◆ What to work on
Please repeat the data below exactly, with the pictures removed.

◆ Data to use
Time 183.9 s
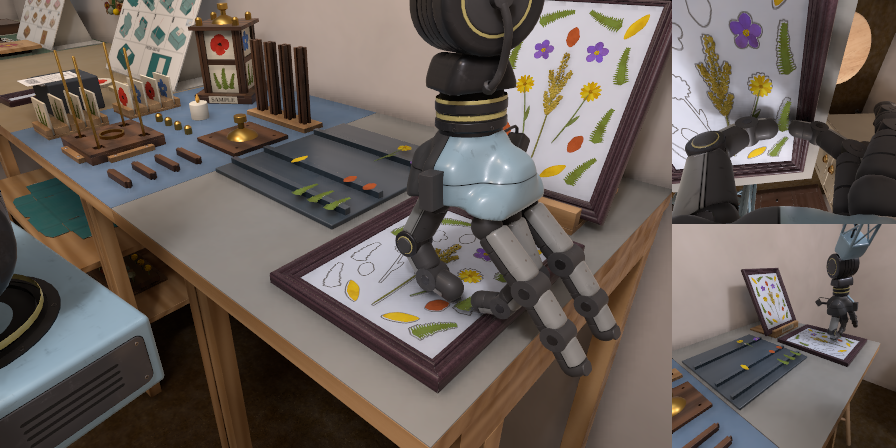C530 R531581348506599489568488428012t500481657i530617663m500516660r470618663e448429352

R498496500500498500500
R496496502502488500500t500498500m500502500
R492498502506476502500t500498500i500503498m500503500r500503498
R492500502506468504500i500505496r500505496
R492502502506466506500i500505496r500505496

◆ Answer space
Time 183.9 s
C530 R531581348506599489568488428012t500481657i530617663m500516660r470618663e448429352

R498496500500498500500
R496496502502488500500t500498500m500502500
R492498502506476502500t500498500i500503498m500503500r500503498
R492500502506468504500i500505496r500505496
R492502502506466506500i500505496r500505496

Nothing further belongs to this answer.